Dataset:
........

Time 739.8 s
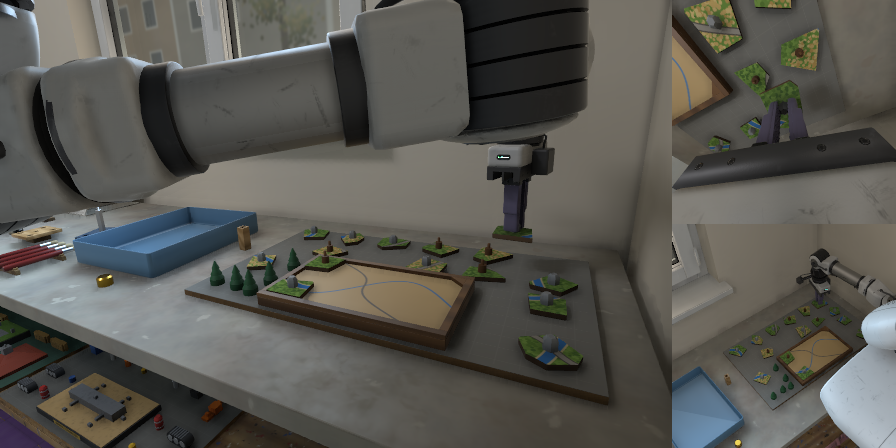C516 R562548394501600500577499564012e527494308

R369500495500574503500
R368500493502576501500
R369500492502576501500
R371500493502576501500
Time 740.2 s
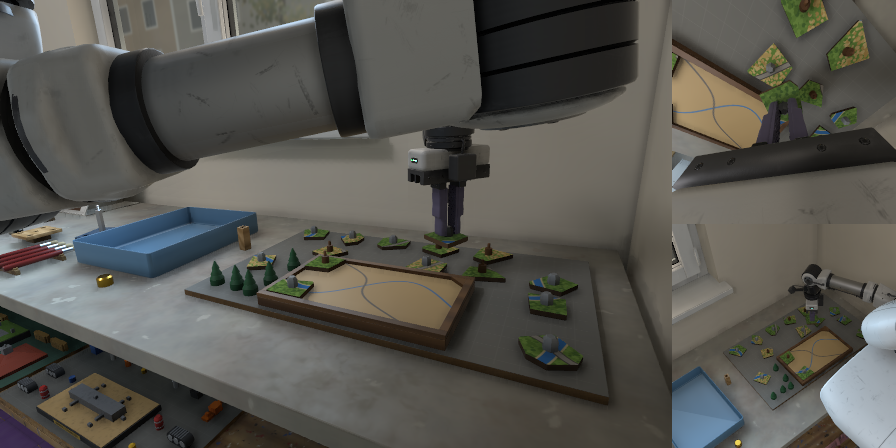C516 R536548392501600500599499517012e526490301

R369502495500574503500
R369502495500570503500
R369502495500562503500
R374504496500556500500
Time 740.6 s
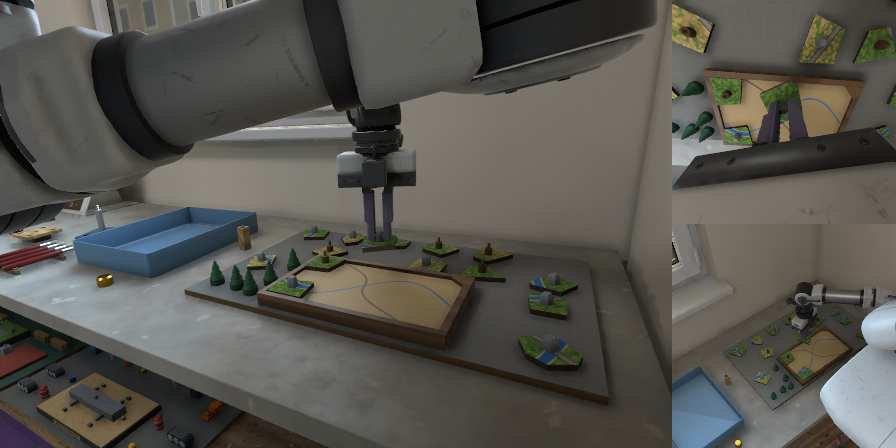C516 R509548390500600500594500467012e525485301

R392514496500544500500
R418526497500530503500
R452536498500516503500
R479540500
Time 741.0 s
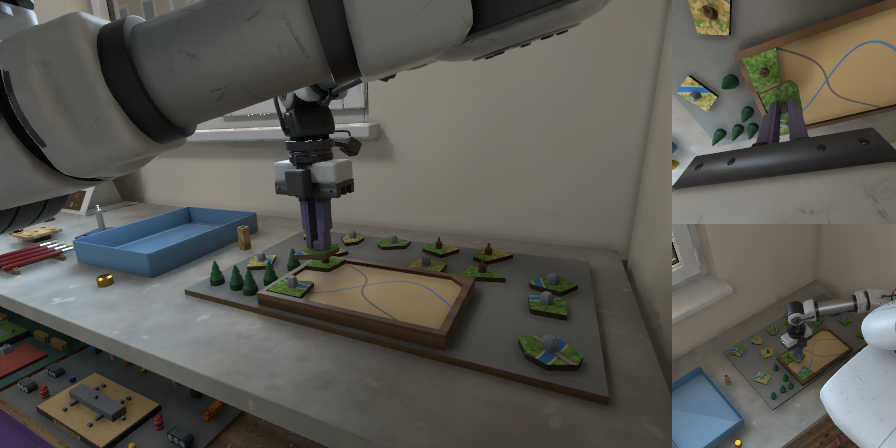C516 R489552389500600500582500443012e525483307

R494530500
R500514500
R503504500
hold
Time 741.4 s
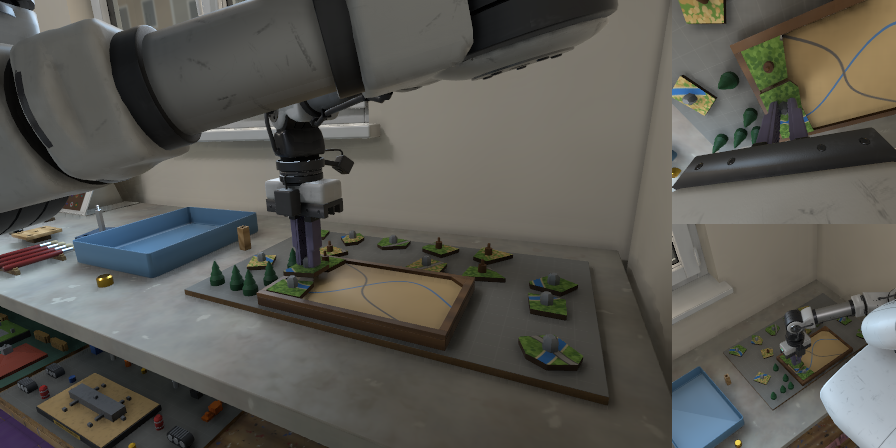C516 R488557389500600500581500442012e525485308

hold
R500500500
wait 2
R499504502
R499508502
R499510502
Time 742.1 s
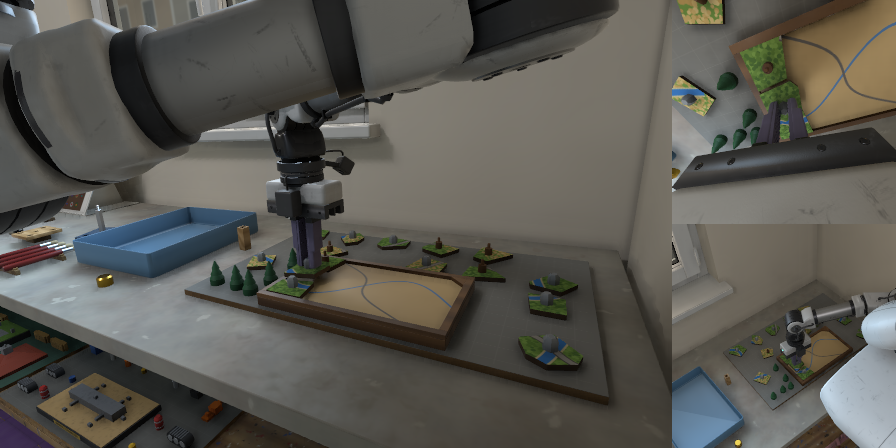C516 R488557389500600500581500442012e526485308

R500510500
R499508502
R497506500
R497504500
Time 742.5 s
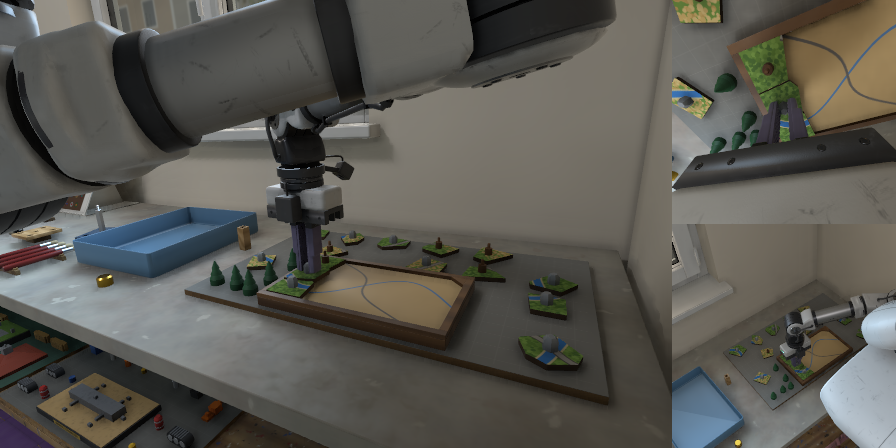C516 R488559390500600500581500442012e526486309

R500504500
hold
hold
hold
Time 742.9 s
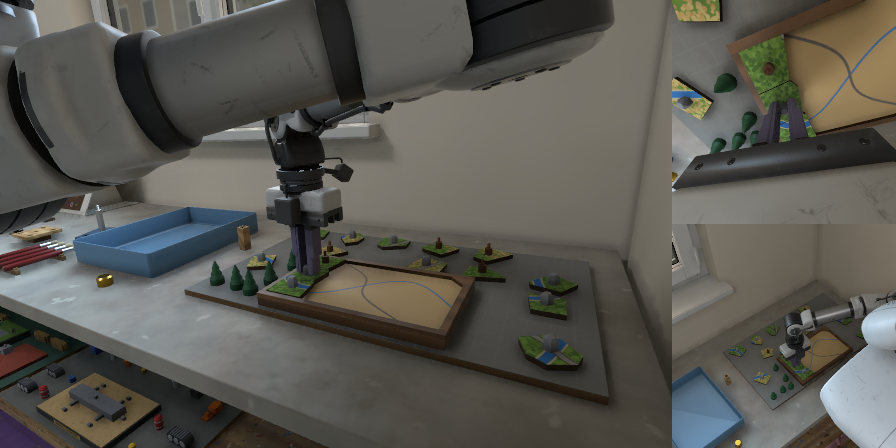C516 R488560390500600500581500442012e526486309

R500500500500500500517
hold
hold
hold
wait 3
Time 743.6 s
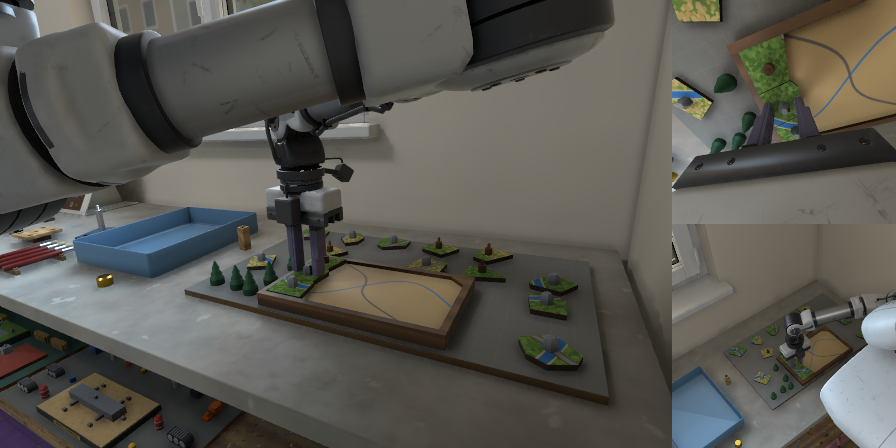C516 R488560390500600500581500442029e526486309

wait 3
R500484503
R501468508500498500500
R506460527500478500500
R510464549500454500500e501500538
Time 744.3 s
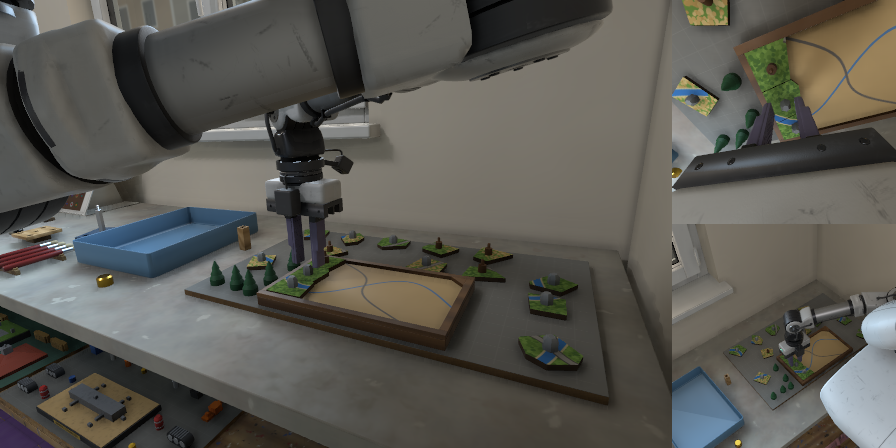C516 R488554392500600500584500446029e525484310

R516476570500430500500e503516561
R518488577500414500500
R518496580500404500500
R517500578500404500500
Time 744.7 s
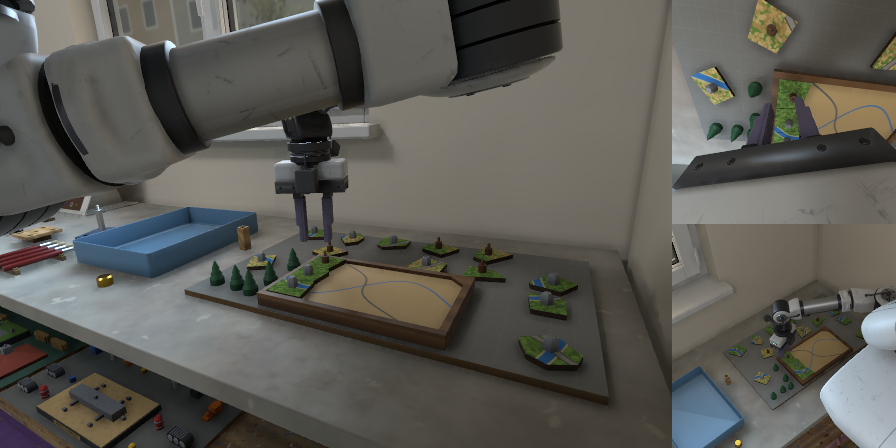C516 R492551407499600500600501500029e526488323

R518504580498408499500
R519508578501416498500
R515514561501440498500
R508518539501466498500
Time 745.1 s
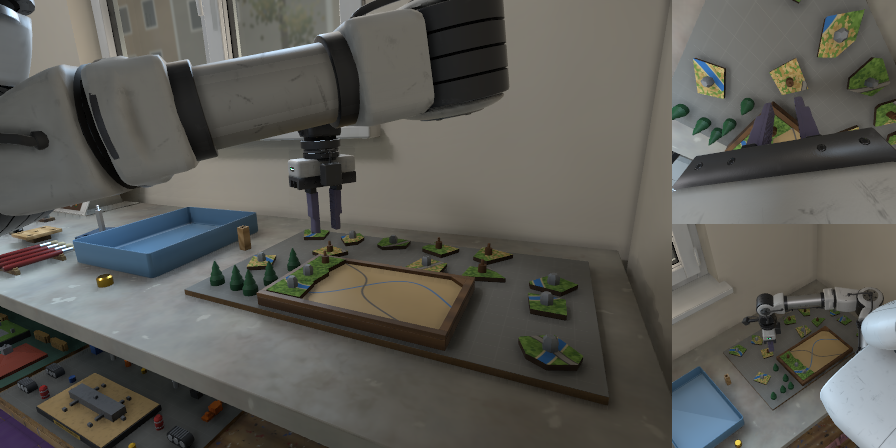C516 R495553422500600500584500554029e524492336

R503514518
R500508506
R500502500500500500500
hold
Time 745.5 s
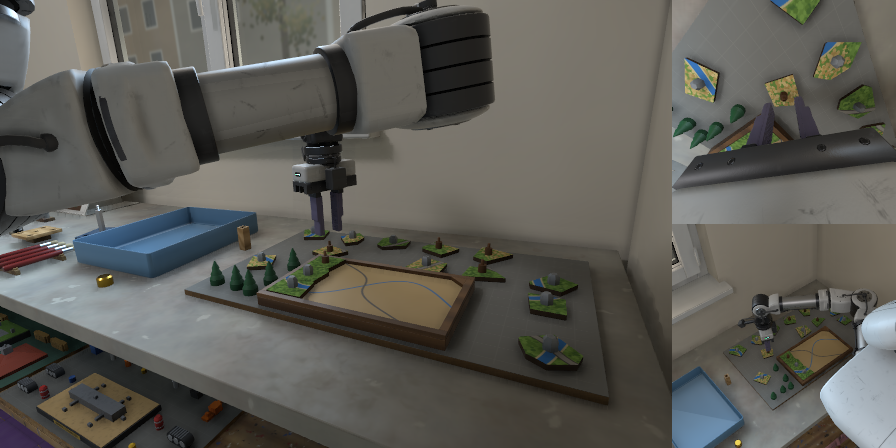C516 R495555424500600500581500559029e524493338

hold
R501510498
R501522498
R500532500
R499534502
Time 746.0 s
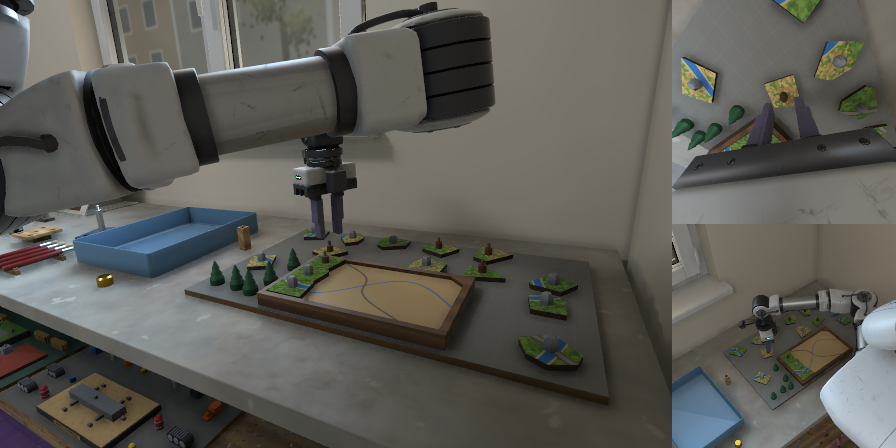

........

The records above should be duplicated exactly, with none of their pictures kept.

Time 739.8 s
C516 R562548394501600500577499564012e527494308

R369500495500574503500
R368500493502576501500
R369500492502576501500
R371500493502576501500
Time 740.2 s
C516 R536548392501600500599499517012e526490301

R369502495500574503500
R369502495500570503500
R369502495500562503500
R374504496500556500500
Time 740.6 s
C516 R509548390500600500594500467012e525485301

R392514496500544500500
R418526497500530503500
R452536498500516503500
R479540500
Time 741.0 s
C516 R489552389500600500582500443012e525483307

R494530500
R500514500
R503504500
hold
Time 741.4 s
C516 R488557389500600500581500442012e525485308

hold
R500500500
wait 2
R499504502
R499508502
R499510502
Time 742.1 s
C516 R488557389500600500581500442012e526485308

R500510500
R499508502
R497506500
R497504500
Time 742.5 s
C516 R488559390500600500581500442012e526486309

R500504500
hold
hold
hold
Time 742.9 s
C516 R488560390500600500581500442012e526486309

R500500500500500500517
hold
hold
hold
wait 3
Time 743.6 s
C516 R488560390500600500581500442029e526486309

wait 3
R500484503
R501468508500498500500
R506460527500478500500
R510464549500454500500e501500538
Time 744.3 s
C516 R488554392500600500584500446029e525484310

R516476570500430500500e503516561
R518488577500414500500
R518496580500404500500
R517500578500404500500
Time 744.7 s
C516 R492551407499600500600501500029e526488323

R518504580498408499500
R519508578501416498500
R515514561501440498500
R508518539501466498500
Time 745.1 s
C516 R495553422500600500584500554029e524492336

R503514518
R500508506
R500502500500500500500
hold
Time 745.5 s
C516 R495555424500600500581500559029e524493338

hold
R501510498
R501522498
R500532500
R499534502
Time 746.0 s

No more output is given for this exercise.